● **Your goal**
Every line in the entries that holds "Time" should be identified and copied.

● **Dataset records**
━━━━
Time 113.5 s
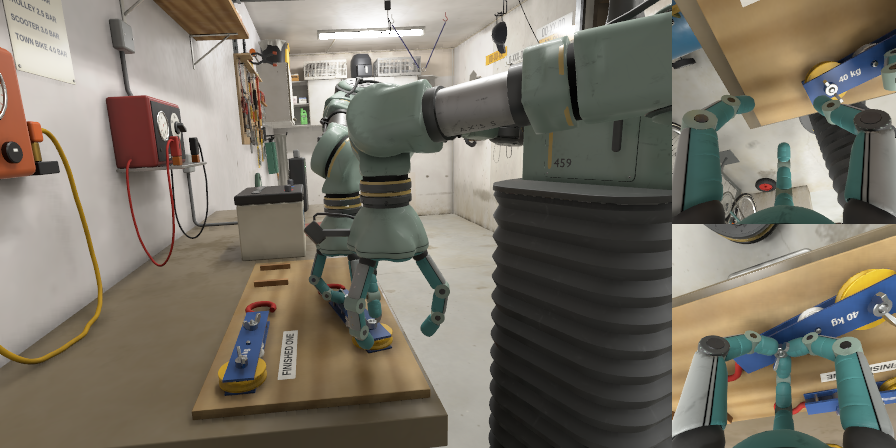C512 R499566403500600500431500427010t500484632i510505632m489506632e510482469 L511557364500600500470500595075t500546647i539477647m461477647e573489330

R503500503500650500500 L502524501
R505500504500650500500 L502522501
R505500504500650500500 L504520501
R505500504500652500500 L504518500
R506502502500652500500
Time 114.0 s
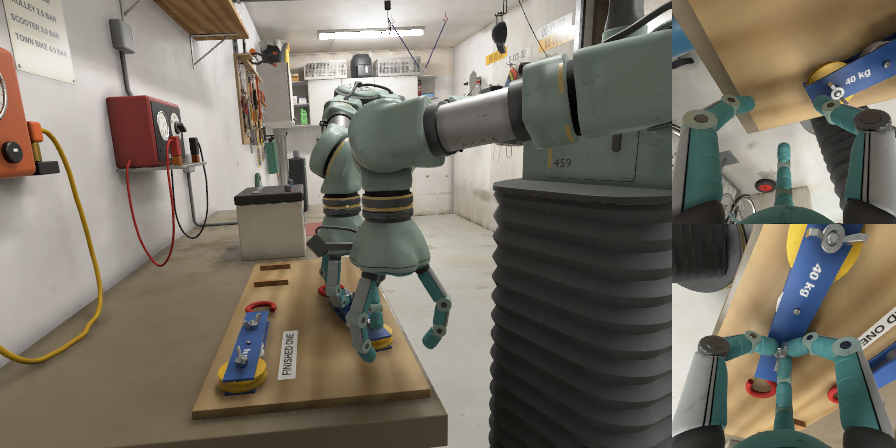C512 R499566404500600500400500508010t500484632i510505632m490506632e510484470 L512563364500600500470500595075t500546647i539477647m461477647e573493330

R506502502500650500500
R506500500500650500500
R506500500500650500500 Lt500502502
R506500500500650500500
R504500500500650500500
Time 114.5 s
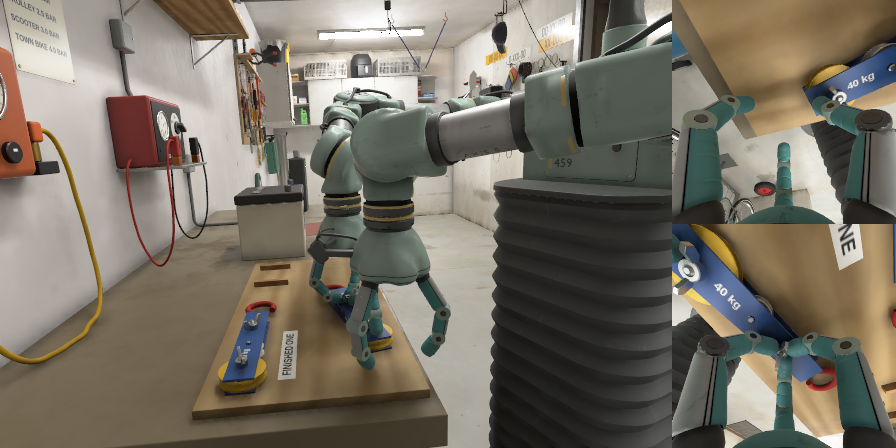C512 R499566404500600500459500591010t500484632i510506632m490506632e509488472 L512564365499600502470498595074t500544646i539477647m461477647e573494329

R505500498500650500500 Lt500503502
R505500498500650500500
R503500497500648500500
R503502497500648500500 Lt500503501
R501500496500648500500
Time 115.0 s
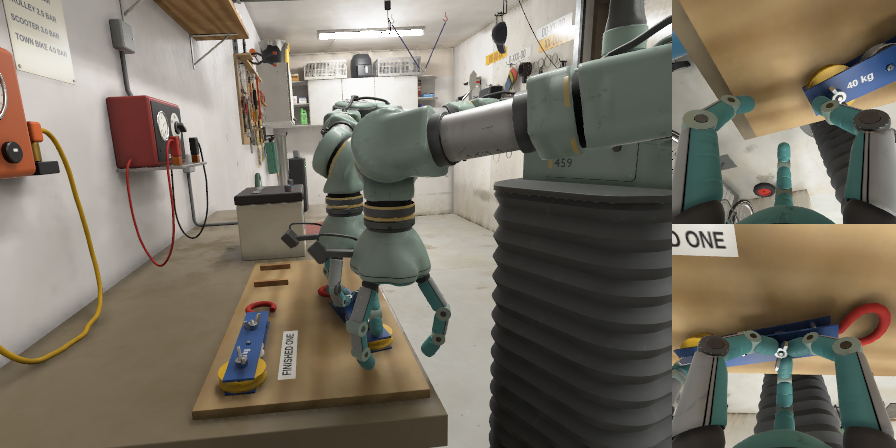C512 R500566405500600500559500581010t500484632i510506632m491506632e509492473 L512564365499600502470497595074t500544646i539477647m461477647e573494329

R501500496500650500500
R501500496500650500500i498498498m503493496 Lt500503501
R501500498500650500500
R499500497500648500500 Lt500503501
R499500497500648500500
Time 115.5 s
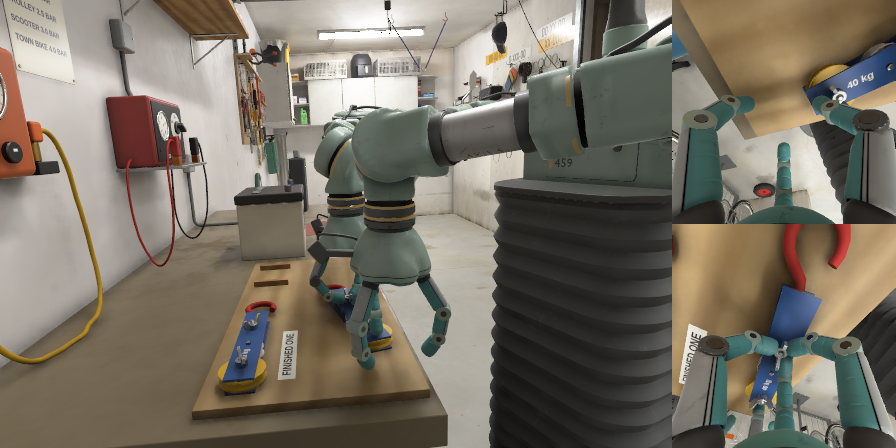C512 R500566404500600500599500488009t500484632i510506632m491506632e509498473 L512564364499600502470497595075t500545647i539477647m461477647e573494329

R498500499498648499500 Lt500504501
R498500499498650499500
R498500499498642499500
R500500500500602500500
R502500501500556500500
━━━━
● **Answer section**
Time 113.5 s
Time 114.0 s
Time 114.5 s
Time 115.0 s
Time 115.5 s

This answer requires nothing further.